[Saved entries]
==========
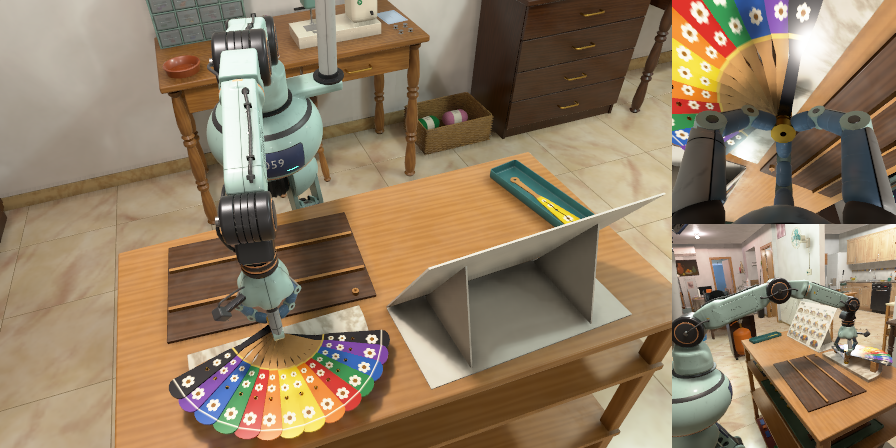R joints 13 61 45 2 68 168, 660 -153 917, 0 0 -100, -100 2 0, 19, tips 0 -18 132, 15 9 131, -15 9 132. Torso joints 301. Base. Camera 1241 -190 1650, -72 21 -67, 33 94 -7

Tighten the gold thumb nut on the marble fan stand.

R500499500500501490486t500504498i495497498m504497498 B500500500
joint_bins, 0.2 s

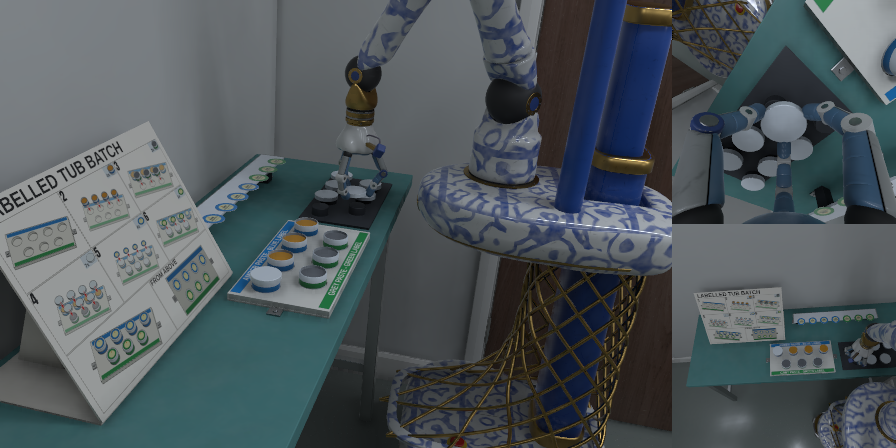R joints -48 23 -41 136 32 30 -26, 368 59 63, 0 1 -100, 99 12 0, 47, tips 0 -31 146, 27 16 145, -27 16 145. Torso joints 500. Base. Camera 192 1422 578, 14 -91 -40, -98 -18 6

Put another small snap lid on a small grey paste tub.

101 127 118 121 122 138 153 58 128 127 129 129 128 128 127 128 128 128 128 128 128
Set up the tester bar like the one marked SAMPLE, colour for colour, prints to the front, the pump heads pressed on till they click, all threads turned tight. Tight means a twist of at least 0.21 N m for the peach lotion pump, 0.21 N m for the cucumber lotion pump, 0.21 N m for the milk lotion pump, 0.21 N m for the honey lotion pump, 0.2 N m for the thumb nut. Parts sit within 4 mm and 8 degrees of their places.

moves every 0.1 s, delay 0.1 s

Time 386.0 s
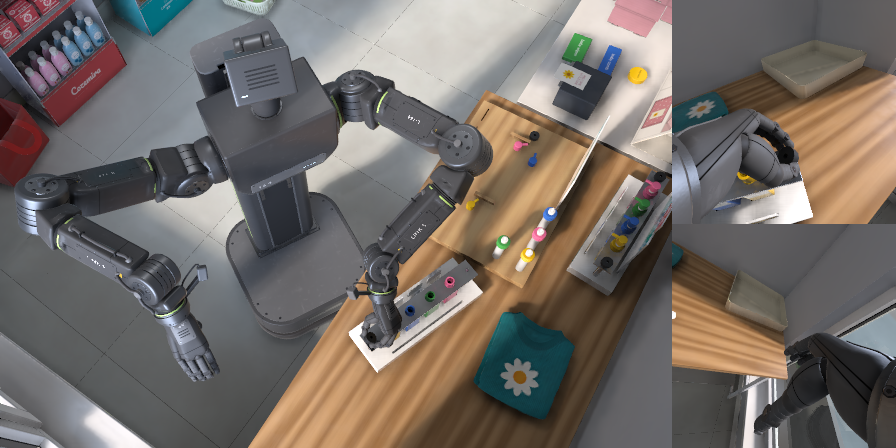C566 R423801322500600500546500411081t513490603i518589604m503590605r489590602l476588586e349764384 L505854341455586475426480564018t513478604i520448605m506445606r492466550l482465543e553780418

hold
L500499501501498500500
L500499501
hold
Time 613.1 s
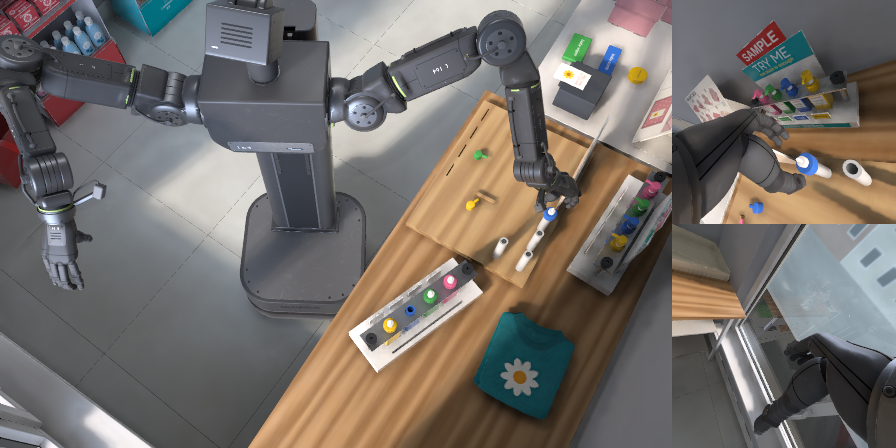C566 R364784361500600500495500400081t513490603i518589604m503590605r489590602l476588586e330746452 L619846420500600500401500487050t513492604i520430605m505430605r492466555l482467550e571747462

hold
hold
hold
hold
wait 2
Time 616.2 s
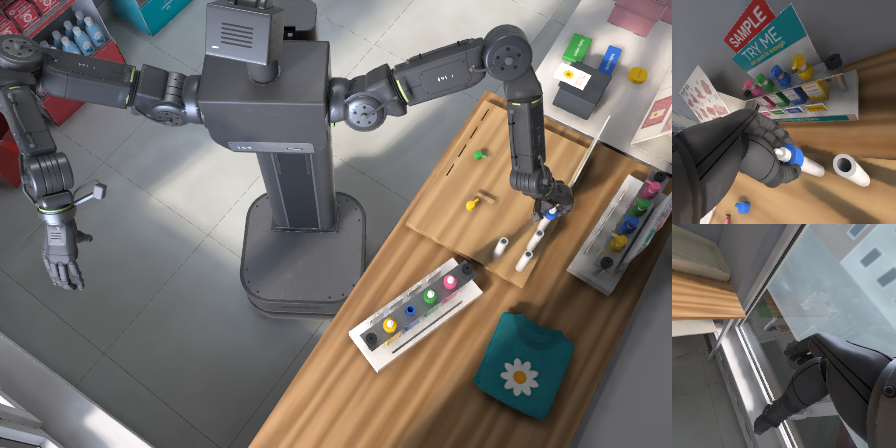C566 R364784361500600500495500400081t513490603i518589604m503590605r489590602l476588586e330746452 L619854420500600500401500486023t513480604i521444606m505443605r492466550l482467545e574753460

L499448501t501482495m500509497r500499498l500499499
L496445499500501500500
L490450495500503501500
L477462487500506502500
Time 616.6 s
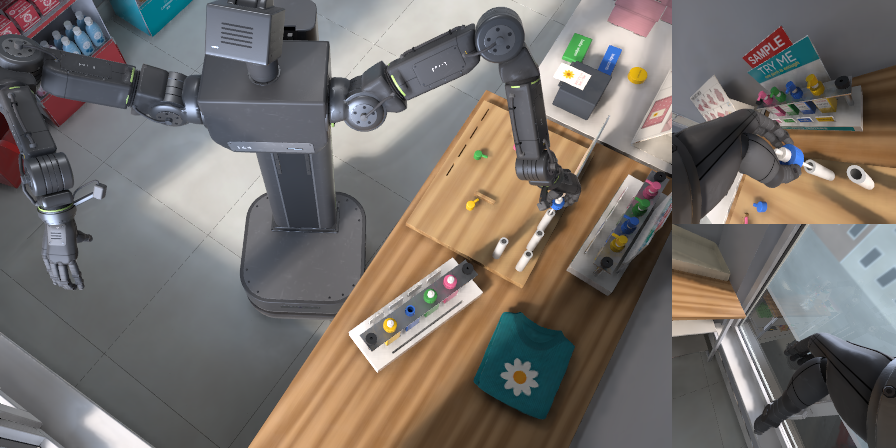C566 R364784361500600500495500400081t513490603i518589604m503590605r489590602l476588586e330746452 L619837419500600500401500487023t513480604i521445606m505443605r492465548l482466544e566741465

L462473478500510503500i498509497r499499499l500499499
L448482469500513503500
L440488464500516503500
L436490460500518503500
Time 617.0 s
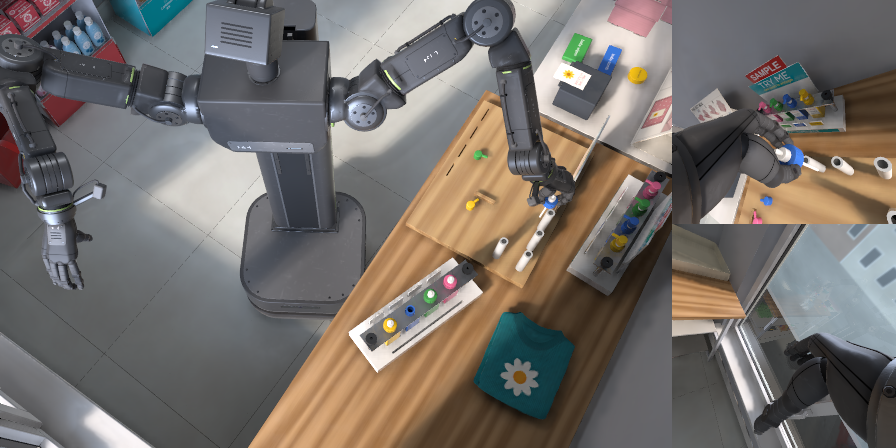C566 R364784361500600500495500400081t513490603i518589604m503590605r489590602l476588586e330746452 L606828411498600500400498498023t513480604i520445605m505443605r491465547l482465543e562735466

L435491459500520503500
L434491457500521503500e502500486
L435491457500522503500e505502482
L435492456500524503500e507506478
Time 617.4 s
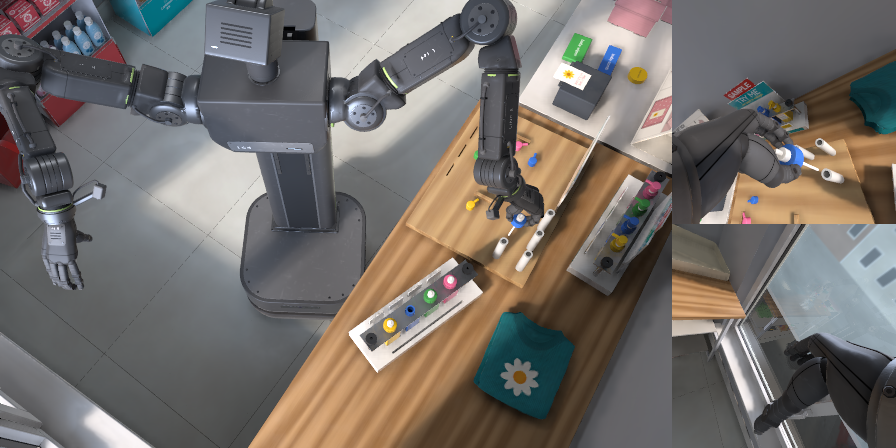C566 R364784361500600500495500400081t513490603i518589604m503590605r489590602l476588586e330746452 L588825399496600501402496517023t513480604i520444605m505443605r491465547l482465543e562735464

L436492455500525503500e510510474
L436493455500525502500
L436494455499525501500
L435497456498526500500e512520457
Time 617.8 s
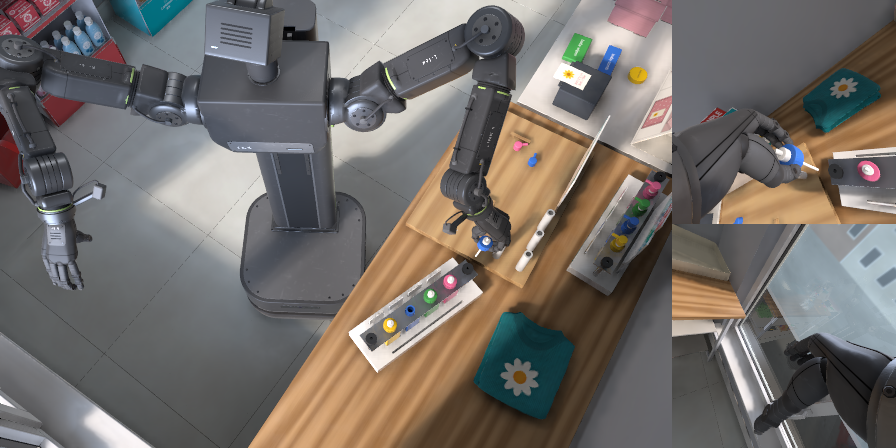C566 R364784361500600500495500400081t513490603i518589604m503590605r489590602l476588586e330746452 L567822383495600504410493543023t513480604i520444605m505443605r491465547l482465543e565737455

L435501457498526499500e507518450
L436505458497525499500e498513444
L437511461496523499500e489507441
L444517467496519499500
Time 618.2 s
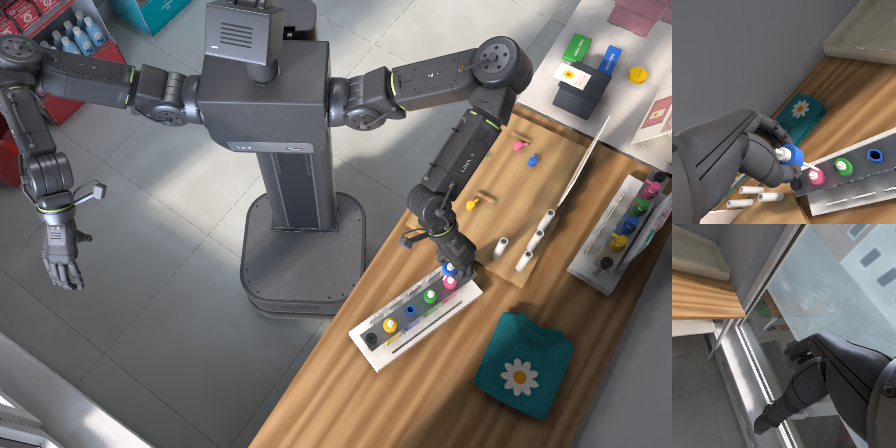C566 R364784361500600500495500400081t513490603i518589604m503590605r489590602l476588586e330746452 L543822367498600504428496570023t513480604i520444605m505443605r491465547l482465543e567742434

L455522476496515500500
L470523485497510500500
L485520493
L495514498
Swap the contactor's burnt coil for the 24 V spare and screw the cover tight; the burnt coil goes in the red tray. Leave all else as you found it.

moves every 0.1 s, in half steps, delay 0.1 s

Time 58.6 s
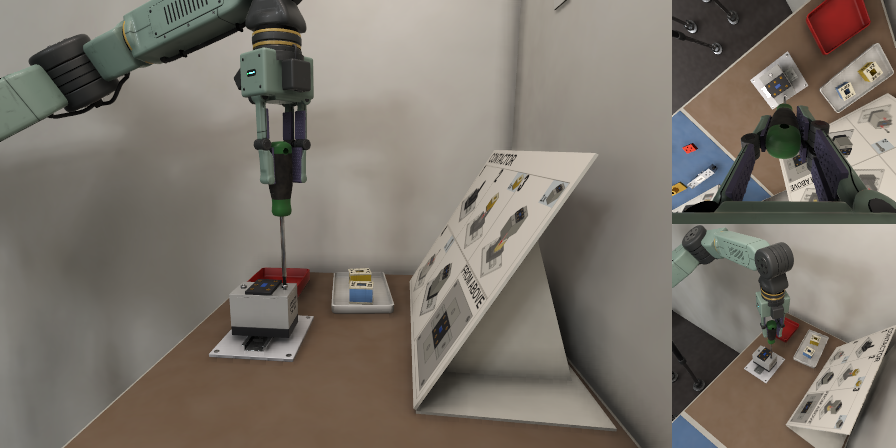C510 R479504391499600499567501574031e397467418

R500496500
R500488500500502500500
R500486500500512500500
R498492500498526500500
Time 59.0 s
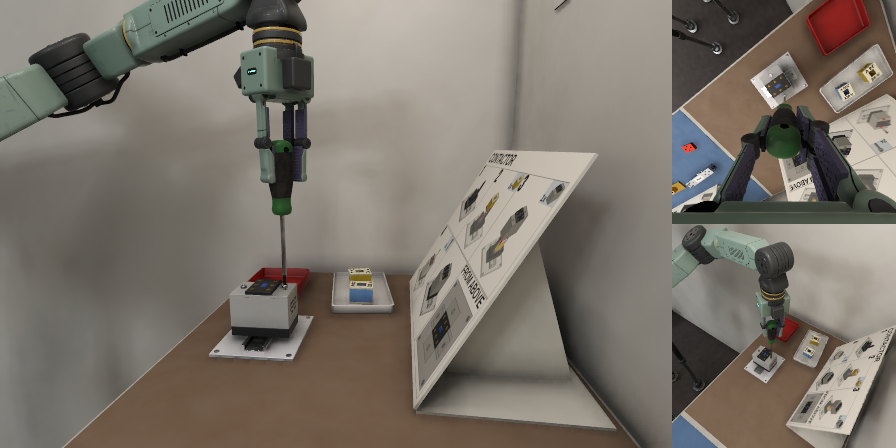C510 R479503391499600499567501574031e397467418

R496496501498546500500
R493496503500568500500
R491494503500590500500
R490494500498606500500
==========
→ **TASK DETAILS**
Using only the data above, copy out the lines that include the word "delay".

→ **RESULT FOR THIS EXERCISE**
moves every 0.1 s, delay 0.1 s
moves every 0.1 s, in half steps, delay 0.1 s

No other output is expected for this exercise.